Ideally if you were employing good database practices, there shouldn’t be that many duplicates anyhow.

I had a bit of a hard time understanding all the things you wrote, but it made a lot more sense digging through the table and looking at the formulas and how everything was referenced. Then manually writing it myself into my table.

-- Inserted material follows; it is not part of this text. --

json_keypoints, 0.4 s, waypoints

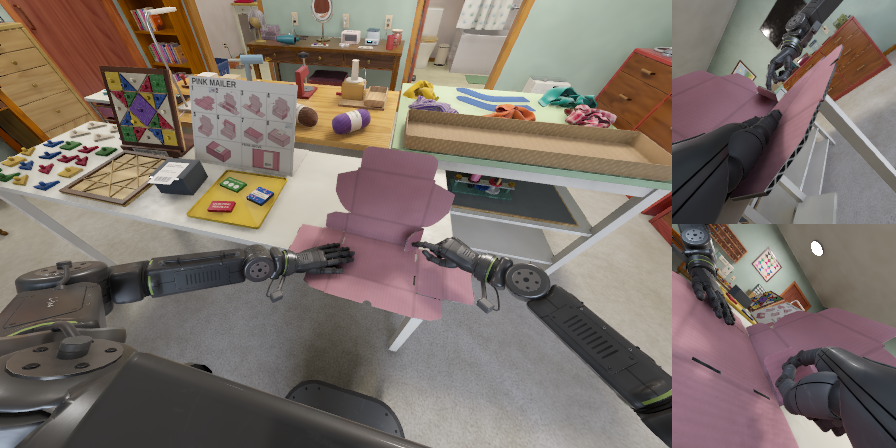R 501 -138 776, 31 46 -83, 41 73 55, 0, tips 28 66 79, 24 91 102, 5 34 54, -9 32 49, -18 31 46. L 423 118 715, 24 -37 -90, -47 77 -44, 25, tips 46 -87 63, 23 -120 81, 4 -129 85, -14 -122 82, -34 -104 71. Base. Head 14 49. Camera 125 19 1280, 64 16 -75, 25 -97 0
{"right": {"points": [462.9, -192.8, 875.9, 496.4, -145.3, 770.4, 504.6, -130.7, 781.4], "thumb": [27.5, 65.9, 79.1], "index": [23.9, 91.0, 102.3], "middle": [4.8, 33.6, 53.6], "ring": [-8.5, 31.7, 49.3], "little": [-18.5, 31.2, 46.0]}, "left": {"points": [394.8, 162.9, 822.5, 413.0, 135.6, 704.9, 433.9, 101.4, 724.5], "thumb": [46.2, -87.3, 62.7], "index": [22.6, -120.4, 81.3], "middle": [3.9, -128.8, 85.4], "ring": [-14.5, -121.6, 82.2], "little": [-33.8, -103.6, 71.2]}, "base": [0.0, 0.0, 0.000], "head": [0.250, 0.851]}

One way to disable dupeCheck if input lag is a problem is to just delete the “check” table field on your main table with :white_check_mark: on it, so none of the tables are linked.


#6

I recently created an updated version of my De-duplication Demo base that does away with the need to create a massive match field for each record. It seems to operate more crisply than the original; my guess is that it could be added to a working base without incurring a noticeable performance penalty.


Help With Staging A Base
#7

This might be relevant to some of the folks in this thread: our deduplication block is currently in beta right now! You can use it to delete duplicate records or merge individual fields from duplicate records together.